2. There is no single investigation or examination finding that is definitive. Obviously there are exceptions to this for example a CT that showed tonsillar herniation or massive intra cerebral bleed. However these are not technically OOHCA and don’t occur that commonly. Therefore a multimodal approach is far more robust and fits with current ILCOR recommendations.
3. Clinical examination is the cornerstone of prognostication. Consistently abnormal neurology is far more indicative of eventual poor outcome that early CT or EEG. Absence of neurology (i.e. GCS 3 not doing anything at all) is not the same as presence of abnormal neurology (myoclonic jerking, extensor posturing etc). Giving more time often yields better impressions.
There are some other somewhat more contentious points:
1. EEG can demonstrate “malignant” rhythms- status epilepticus, burst suppression, Generalised supression and alpha coma. 88% of non-survivors will have a malignant EEG
2. Lack of reactivity also adds weight to a dodgy EEG
3. CT done too early may be falsely reassuring, or demonstrate “early hypoxic change” that is not prognostic. However, the later the CT is done and the more severe the changes, the more helpful it becomes. Severe loss of grey-white matter differentiation at 72 hours is a poor feature.

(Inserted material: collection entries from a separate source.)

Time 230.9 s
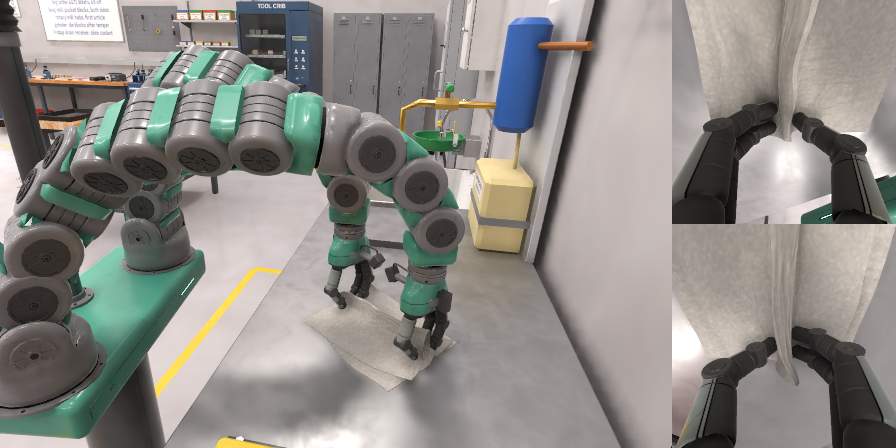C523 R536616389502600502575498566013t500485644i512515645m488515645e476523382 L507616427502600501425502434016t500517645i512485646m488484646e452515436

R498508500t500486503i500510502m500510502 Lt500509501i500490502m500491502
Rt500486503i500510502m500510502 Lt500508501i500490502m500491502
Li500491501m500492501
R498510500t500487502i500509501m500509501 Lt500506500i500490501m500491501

4. There are a number of clinical features that demonstrate poor outcome but they are so devastating that I do not think they add much. For example, loss of pupillary reflex or corneal reflex consistently at 72 hours have a false positive rate approaching 0%. However, this happens very infrequently and is as obvious as saying a patient whose head has come off has a survival rate approaching 0%.

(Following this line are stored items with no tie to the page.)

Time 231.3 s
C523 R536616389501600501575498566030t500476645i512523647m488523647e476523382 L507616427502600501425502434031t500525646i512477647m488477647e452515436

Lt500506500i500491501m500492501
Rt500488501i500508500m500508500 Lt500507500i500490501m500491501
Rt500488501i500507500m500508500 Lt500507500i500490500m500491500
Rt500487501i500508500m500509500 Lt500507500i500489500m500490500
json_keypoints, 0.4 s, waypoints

5. Status myoclonus refractory to treatment also has a poor outcome but there is no definition of what status myoclonus is, and what refractory to treatment consists of- I haven’t encountered many myoclonic situations that do not resolve with increasing doses of Keppra.
With these in mind I take the following approach-
a. CT prior to ICU admission only if alternative diagnosis is possible.

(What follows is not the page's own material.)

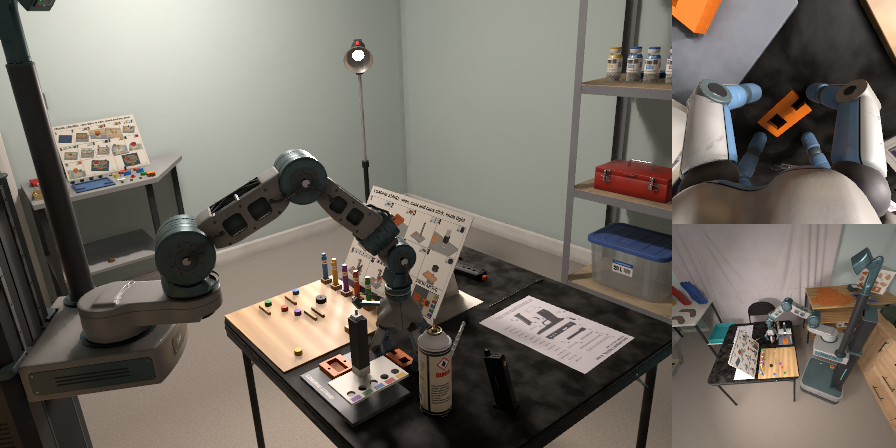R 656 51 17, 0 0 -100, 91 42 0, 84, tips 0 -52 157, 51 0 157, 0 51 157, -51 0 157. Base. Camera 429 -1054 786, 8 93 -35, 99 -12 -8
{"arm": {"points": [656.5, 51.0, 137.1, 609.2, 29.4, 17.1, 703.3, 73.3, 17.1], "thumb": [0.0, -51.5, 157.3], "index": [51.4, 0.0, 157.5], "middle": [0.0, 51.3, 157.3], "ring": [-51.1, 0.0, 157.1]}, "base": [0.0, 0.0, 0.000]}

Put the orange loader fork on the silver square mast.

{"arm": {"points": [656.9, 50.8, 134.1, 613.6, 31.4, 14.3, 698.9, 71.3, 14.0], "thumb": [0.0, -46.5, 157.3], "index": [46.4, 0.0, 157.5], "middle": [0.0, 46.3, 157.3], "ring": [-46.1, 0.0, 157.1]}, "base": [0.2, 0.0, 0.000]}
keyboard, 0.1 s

b. At least 24 hours of sedation and temperature management post-arrest.
c. Stop sedation and assess neurology first- those that appear to be emerging don’t get any further investigations.
d. Patients who show no neurology get an EEG and CT at the 48-72 hour mark
e. Patients who show abnormal neurology still get an EEG and CT with me, though I am aware that this is not the case with all of my colleagues.
f. The information gained from these three aspects (neurology, CT, EEG) are used in concert with family discussion and previous wishes to determine next steps.
g. MRI is only requested if situation is equivocal or family are unaccepting.
Thanks B, great summary of a sensible treatment pathway.
Just wondered where evoked somatosensory potentials fit into this pathway…….my understanding was that they were a better test than EEG. Are you using them routinely in Leeds?